The new Act 35/2015, of September 22, on appraising damages to persons caused by traffic accidents, is currently approved and shall take effect on January 1, 2016.

Its first chapter addresses general provisions and definitions and the second includes the rules for evaluating bodily harm and, in its three sections, addresses compensation for death, for after effects (previously called permanent injuries) and temporal injuries that are listed in Tables 1, 2, and 3, respectively.

The objectives of the reform include, in addition to a sensible update to the general amounts of damages, the legislature’s intention to include new appraisal criteria that require that the aggrieved be more fairly compensated in an objective manner.
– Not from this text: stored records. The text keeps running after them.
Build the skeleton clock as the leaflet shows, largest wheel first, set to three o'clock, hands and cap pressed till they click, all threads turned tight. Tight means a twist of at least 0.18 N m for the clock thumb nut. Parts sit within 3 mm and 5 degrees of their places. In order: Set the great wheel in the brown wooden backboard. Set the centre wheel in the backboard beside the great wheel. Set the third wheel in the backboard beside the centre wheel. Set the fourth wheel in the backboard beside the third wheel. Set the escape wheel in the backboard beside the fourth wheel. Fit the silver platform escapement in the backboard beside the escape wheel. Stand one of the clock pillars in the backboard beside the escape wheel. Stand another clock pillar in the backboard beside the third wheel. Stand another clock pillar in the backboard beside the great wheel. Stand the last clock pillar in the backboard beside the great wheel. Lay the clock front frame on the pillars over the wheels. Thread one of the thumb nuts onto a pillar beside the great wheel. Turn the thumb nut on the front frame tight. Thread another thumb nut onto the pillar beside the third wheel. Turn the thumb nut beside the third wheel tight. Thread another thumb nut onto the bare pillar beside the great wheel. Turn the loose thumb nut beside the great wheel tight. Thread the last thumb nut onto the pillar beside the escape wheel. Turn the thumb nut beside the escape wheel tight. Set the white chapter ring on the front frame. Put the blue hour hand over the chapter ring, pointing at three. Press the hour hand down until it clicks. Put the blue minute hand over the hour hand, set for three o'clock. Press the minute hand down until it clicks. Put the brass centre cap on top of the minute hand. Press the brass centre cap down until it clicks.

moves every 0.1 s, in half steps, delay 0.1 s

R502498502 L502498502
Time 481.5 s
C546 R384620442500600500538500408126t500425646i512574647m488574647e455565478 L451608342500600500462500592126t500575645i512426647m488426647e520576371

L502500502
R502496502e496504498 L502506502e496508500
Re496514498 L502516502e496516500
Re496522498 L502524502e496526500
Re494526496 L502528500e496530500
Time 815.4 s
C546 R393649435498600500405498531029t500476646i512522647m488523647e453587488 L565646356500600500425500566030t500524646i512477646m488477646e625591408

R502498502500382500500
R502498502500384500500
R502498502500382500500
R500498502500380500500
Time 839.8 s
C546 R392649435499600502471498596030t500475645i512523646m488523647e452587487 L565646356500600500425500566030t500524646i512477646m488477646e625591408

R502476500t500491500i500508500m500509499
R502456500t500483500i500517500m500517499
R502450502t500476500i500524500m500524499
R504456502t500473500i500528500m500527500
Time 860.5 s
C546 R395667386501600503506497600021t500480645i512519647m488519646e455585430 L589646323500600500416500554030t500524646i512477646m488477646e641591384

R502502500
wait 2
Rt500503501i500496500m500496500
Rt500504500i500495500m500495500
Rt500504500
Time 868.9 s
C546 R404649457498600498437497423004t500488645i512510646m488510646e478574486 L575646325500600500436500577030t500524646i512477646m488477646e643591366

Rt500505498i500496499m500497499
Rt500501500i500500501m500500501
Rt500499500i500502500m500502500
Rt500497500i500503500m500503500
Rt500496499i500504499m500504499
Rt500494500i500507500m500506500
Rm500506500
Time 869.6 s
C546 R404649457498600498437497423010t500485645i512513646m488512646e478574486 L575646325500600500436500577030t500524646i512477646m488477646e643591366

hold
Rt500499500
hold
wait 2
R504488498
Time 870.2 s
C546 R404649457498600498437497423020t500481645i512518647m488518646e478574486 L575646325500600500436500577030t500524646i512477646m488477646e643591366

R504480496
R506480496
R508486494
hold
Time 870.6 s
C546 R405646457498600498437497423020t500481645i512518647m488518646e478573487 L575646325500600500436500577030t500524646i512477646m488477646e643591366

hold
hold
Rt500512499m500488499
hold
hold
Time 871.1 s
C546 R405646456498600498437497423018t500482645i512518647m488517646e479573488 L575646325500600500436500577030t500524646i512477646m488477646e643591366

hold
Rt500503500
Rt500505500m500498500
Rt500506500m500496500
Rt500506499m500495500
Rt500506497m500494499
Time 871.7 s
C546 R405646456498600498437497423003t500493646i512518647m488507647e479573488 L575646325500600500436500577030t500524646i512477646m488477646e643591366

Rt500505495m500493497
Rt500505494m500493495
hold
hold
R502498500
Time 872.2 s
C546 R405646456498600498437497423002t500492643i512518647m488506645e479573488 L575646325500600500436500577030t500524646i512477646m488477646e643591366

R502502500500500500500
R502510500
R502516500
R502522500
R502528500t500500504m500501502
Article 33, section 2, of Act 35/2015, establishes that the principle of comprehensive relief has as its objective to ensure full compensation for damages incurred, not just for the property consequences of the damage but also for the moral or non-property consequences.

Article 33 also describes the previously mentioned principle of structured relief, which refers to the need to evaluate property and non-property damages separately, and within one or the other, to separate the different categories of damage in order to prevent gaps and overlaps. The practical applications of this principle are extensively described in Article 33 and the Appendix, containing more than 500 pages.

It lists cases of (i) death, (ii) temporary injuries, and (iii) after effects, by means of non-property damage, in turn listed as “basic personal injury”, “specific personal injury”, and property damage as “property damage”.

This principle is supplemented by the principle of objective appraisal, also regulated by Article 33, which states that compensation shall be determined according to the rules and limitations established by the system, for which reason compensation cannot be awarded for items or amounts other than those provided for in the Law.

The Scale of Compensation set out in the Act 35/2015 have repercussions not only in the area of extracontractual civil liability arising from traffic accidents, but also is applicable as a guideline for setting damages in other areas of extracontractual and contractual liability as well (medical negligence, employer liability, etc.).